OCL has a single statement form:

context <identifier>
<constraint-kind>: <boolean-expression>
  • context — names the class or operation in the UML diagram

  • constraint-kind — one of: inv (invariant), pre (precondition), post (postcondition)

  • boolean-expression — the actual constraint

OCL constraints are inherently connected to UML class model diagrams.

Invariants

An invariant (keyword inv) is a property that is always true — an essential relationship among object values in the system. Equivalent to integrity constraints in relational databases.

Example:

context LargeCompany
inv: numberOfEmployees > 50

Pre and Postconditions

Used to specify what it means to invoke an operation:

  • pre — circumstances under which the operation may execute

  • post — what must be true after execution (relationship of return value to input parameters, and/or effects on instance variables)

Example — square root:

context Real::squareRoot(): Real
pre: self >= 0
post: self = result * result

The result keyword refers to the return value of the operation.
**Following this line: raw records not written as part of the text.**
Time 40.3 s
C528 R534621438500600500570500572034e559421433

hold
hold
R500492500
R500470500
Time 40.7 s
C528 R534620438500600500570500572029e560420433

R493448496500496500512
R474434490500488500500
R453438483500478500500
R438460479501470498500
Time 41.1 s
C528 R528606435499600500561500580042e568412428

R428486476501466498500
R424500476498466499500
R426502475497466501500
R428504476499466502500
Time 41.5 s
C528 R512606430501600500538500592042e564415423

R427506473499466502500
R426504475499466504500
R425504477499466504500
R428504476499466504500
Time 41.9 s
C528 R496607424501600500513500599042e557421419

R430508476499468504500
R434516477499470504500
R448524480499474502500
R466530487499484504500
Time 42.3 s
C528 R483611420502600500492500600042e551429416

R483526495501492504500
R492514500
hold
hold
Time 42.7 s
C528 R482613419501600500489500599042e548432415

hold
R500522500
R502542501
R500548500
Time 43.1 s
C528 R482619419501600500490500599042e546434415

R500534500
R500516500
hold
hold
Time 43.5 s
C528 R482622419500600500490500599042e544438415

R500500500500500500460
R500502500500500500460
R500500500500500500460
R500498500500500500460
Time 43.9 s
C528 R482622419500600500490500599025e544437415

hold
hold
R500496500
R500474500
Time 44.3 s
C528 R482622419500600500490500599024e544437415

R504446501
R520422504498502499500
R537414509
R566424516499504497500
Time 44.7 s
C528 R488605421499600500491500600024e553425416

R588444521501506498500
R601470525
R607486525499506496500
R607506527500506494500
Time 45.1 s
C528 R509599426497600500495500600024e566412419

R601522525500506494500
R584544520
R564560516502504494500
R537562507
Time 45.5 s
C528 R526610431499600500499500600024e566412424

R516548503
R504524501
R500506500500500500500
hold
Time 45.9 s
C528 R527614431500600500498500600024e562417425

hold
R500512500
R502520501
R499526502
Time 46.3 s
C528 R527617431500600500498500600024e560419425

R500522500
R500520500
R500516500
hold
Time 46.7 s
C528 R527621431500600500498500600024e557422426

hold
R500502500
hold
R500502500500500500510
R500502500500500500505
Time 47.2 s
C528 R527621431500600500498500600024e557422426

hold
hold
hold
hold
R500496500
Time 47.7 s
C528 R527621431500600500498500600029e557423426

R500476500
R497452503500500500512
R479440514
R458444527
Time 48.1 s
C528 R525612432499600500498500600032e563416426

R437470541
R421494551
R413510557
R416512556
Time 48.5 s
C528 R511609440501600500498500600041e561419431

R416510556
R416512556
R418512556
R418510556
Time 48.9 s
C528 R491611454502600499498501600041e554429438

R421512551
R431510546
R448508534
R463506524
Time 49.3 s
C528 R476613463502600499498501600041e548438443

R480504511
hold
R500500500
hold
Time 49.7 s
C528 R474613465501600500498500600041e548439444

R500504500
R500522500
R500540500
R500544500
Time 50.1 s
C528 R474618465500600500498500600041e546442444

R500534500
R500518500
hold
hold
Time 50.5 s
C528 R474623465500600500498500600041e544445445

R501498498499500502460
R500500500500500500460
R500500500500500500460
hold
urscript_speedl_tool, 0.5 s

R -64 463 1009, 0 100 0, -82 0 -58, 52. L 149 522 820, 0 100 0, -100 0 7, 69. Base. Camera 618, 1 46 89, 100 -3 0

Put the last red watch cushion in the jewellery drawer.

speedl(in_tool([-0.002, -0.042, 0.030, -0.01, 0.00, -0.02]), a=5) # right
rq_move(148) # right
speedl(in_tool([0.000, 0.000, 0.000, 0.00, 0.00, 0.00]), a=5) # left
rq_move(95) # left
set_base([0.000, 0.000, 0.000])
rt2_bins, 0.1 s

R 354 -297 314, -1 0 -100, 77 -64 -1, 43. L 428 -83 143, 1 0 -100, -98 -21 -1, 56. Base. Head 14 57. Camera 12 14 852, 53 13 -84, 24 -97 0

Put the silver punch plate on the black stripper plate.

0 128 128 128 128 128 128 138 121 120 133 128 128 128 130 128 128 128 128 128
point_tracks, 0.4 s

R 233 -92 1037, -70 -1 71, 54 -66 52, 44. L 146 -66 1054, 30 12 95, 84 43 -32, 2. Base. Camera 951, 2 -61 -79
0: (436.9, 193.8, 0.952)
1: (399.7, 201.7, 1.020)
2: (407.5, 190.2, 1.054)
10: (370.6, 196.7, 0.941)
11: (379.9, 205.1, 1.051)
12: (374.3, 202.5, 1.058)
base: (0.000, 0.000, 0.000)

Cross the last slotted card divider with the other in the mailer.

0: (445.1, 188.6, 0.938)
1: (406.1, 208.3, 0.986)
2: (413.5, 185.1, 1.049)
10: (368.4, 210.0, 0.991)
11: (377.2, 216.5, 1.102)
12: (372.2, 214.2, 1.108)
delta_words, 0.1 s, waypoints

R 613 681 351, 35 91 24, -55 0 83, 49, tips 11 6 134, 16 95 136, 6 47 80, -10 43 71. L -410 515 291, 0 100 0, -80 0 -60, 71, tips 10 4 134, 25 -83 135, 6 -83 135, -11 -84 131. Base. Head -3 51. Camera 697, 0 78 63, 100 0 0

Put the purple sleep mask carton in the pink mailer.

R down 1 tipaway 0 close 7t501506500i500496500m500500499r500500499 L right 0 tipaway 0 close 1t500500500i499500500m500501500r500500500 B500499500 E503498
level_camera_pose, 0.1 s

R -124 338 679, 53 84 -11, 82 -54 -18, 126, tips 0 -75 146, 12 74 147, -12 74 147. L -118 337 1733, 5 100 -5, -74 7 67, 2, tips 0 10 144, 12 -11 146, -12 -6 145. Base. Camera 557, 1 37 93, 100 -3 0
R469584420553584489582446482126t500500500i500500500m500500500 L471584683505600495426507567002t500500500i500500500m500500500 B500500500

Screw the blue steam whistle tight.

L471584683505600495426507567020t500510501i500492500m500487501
Attribute Changes and @pre

Since OCL uses = for equality (not assignment), expressing state changes requires the @pre suffix to denote the value before the operation executed.

Example — bank deposit:

context Account::deposit(amount: Real)
pre: amount > 0
post: balance = balance@pre + amount

Example — swap operation:

context MyClass::swap()
post: a = b@pre and b = a@pre

Built-in Types and Operations

  • Boolean — and, or, xor, not, implies

  • Integer / Real — arithmetic operations (+, -, *, /)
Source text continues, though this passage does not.